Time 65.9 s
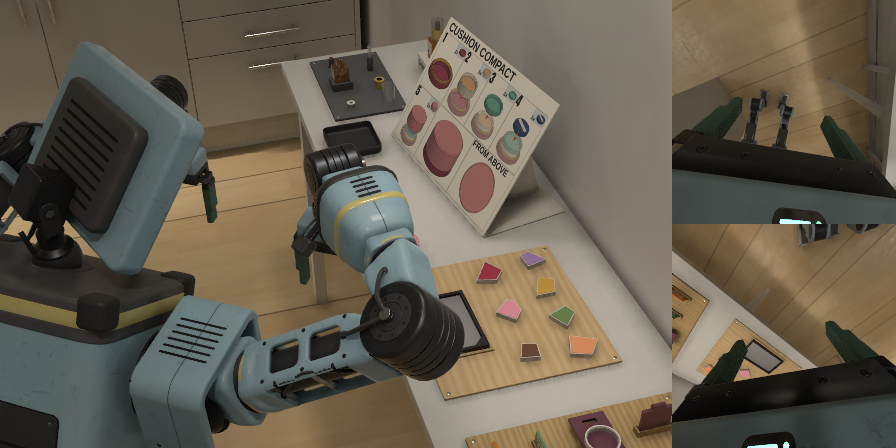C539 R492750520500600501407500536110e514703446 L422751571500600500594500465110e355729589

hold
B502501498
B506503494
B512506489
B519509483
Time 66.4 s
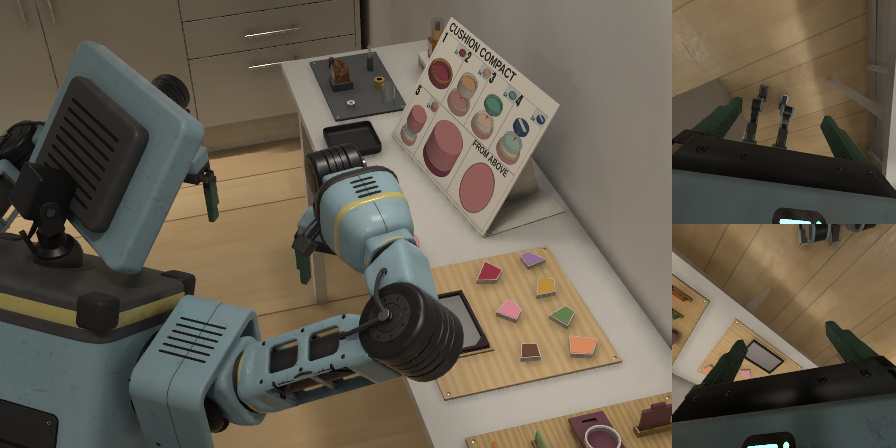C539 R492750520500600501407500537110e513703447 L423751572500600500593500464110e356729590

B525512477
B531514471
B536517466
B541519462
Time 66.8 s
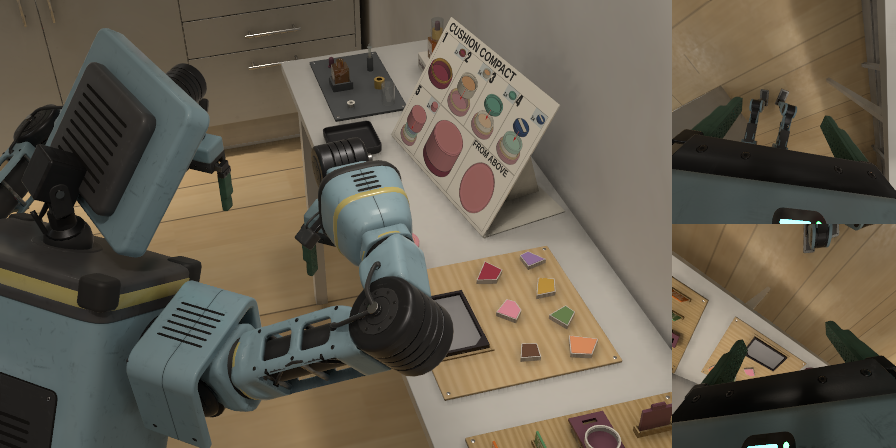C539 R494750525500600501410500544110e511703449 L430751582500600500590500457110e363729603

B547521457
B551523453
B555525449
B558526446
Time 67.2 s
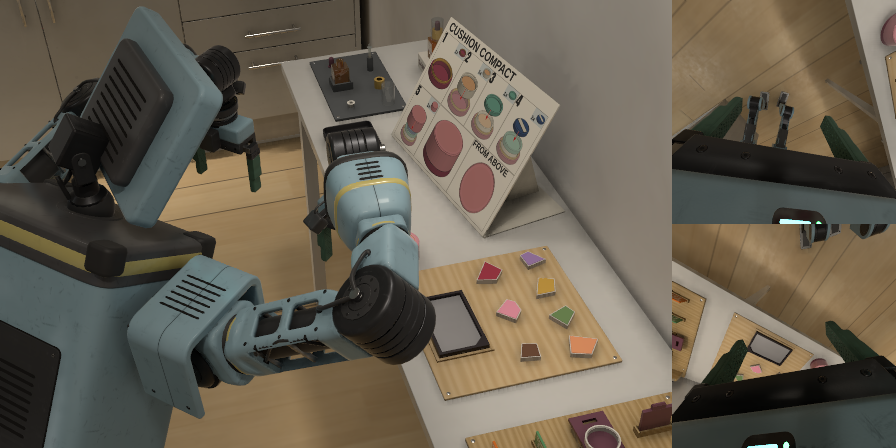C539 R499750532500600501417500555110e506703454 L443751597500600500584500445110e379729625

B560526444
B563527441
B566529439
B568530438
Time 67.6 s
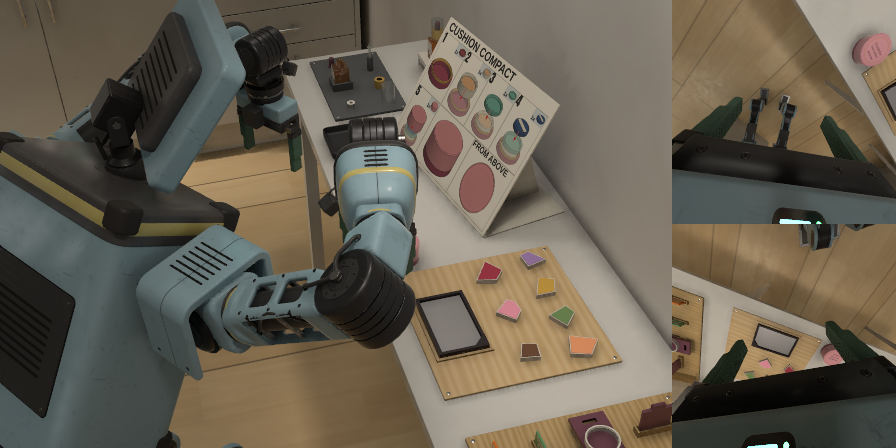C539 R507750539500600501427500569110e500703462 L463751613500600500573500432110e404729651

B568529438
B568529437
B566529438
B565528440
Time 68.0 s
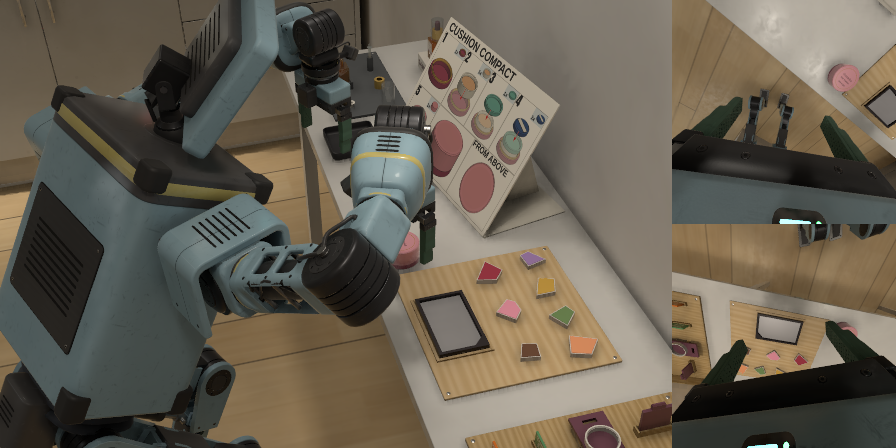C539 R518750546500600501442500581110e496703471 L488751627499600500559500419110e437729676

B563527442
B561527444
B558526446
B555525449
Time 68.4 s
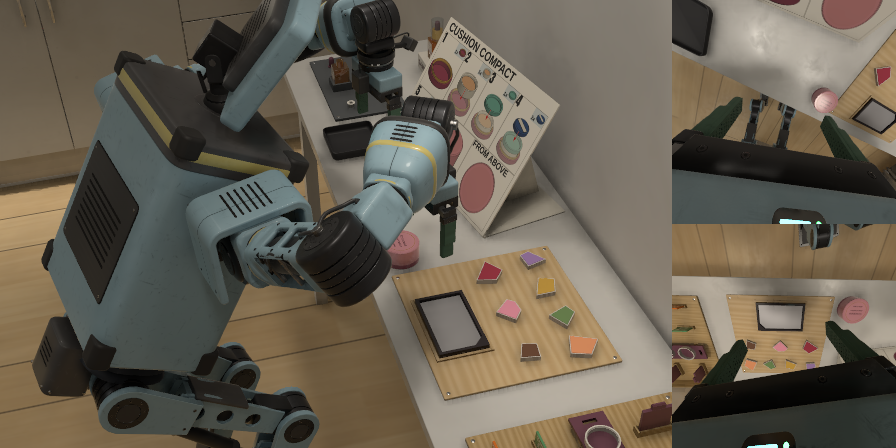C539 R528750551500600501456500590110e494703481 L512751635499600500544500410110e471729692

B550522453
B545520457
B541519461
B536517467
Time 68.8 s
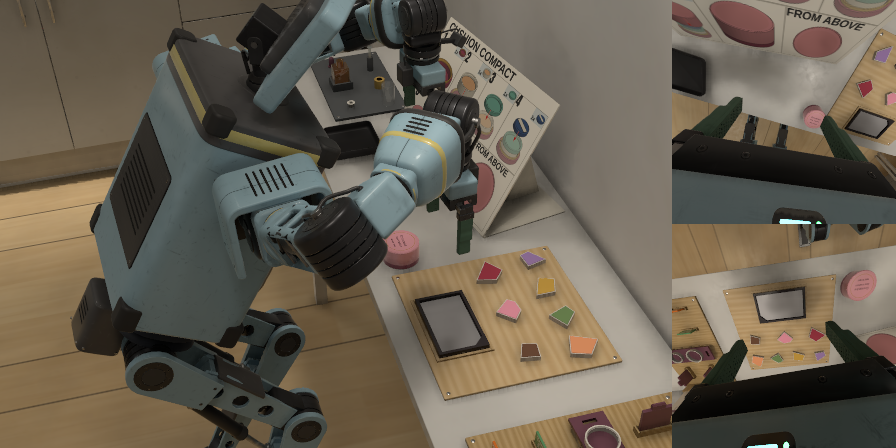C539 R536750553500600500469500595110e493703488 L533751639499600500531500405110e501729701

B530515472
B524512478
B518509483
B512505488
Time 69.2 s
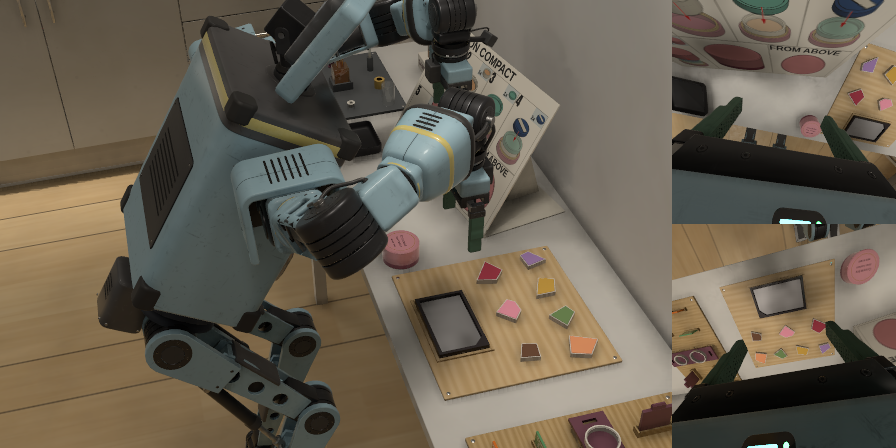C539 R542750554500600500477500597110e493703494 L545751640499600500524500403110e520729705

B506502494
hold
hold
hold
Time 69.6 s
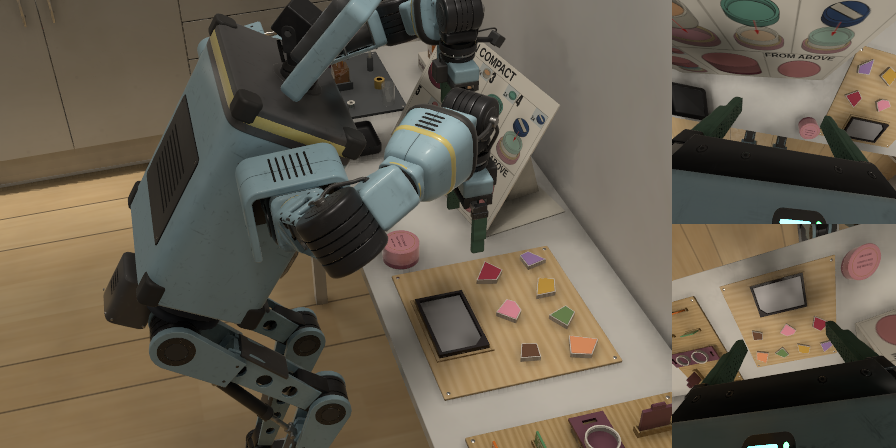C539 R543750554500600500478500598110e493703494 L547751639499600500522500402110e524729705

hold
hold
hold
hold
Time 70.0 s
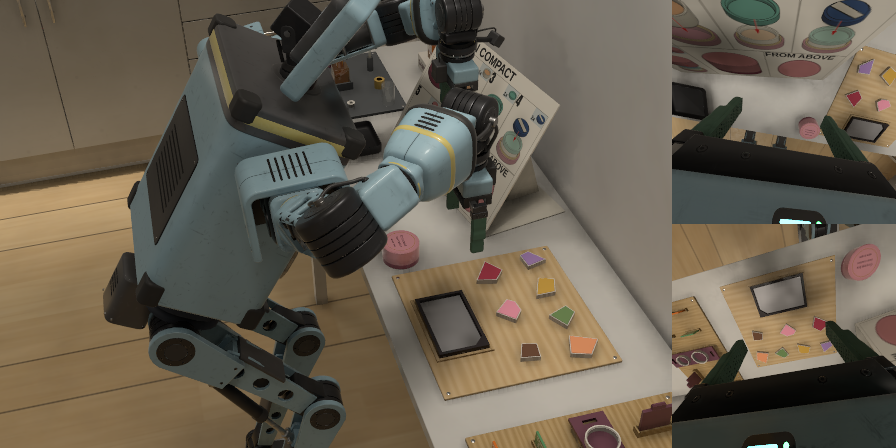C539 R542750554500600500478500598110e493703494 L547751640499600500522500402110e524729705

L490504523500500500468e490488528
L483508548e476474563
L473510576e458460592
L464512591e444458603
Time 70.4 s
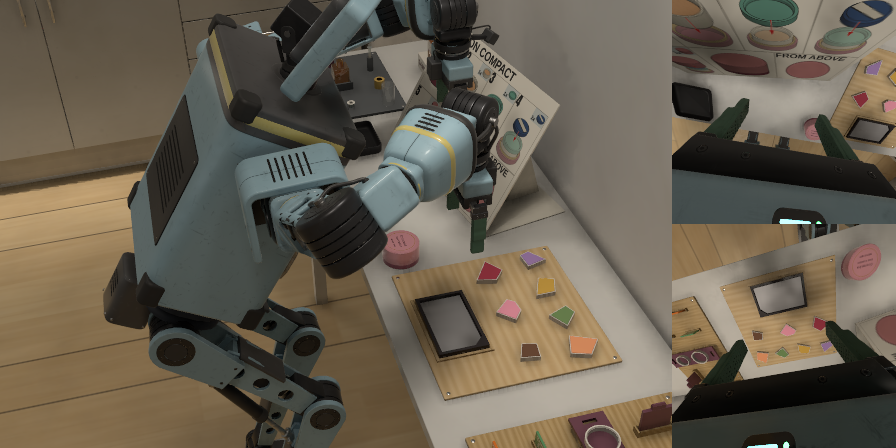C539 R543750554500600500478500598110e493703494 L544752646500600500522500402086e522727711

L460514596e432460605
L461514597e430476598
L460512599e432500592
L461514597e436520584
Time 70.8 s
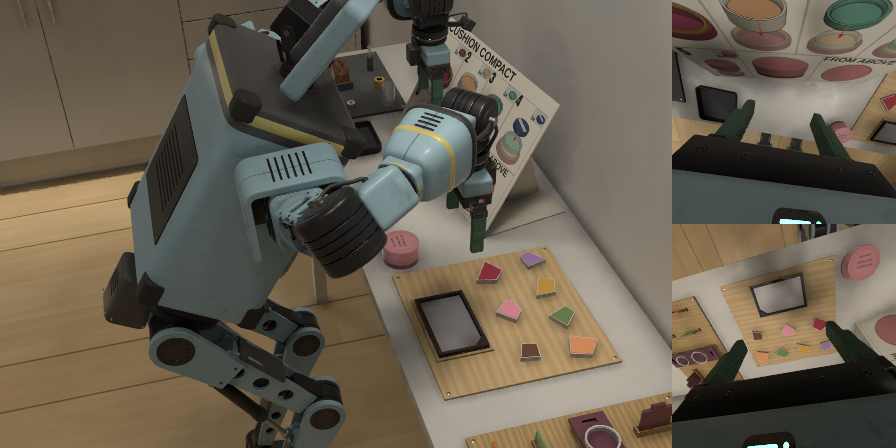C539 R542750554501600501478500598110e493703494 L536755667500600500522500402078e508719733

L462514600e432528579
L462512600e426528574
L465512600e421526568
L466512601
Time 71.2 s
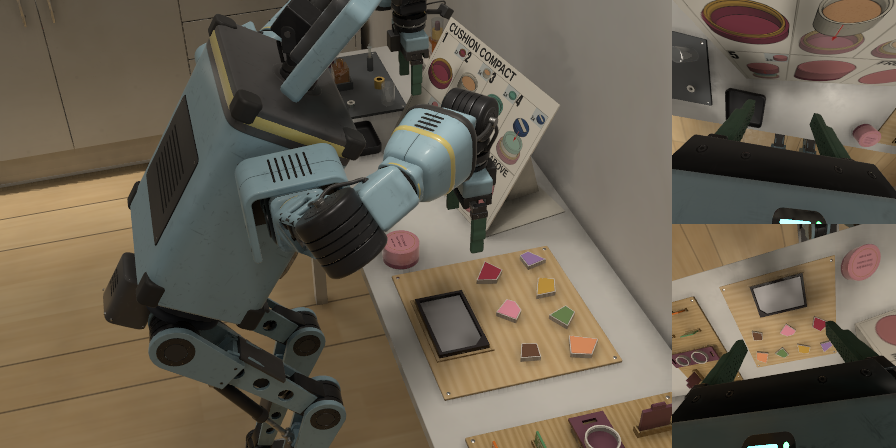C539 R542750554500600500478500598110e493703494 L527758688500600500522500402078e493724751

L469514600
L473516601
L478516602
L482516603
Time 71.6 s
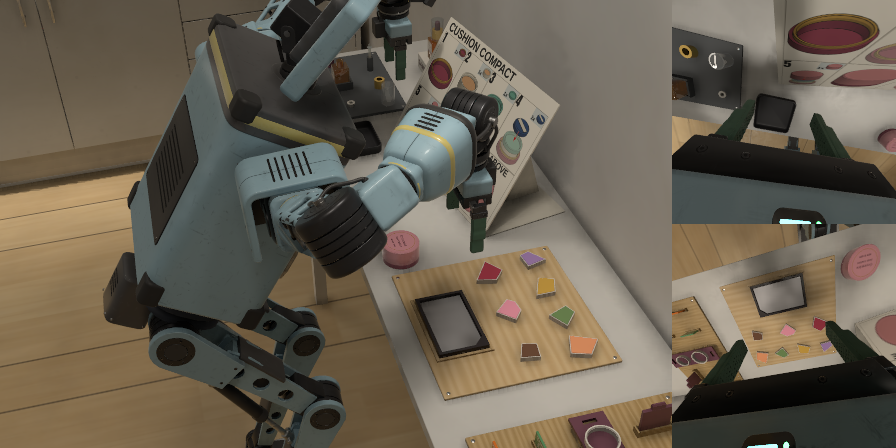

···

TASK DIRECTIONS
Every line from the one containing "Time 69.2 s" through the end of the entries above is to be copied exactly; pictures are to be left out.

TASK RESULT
Time 69.2 s
C539 R542750554500600500477500597110e493703494 L545751640499600500524500403110e520729705

B506502494
hold
hold
hold
Time 69.6 s
C539 R543750554500600500478500598110e493703494 L547751639499600500522500402110e524729705

hold
hold
hold
hold
Time 70.0 s
C539 R542750554500600500478500598110e493703494 L547751640499600500522500402110e524729705

L490504523500500500468e490488528
L483508548e476474563
L473510576e458460592
L464512591e444458603
Time 70.4 s
C539 R543750554500600500478500598110e493703494 L544752646500600500522500402086e522727711

L460514596e432460605
L461514597e430476598
L460512599e432500592
L461514597e436520584
Time 70.8 s
C539 R542750554501600501478500598110e493703494 L536755667500600500522500402078e508719733

L462514600e432528579
L462512600e426528574
L465512600e421526568
L466512601
Time 71.2 s
C539 R542750554500600500478500598110e493703494 L527758688500600500522500402078e493724751

L469514600
L473516601
L478516602
L482516603
Time 71.6 s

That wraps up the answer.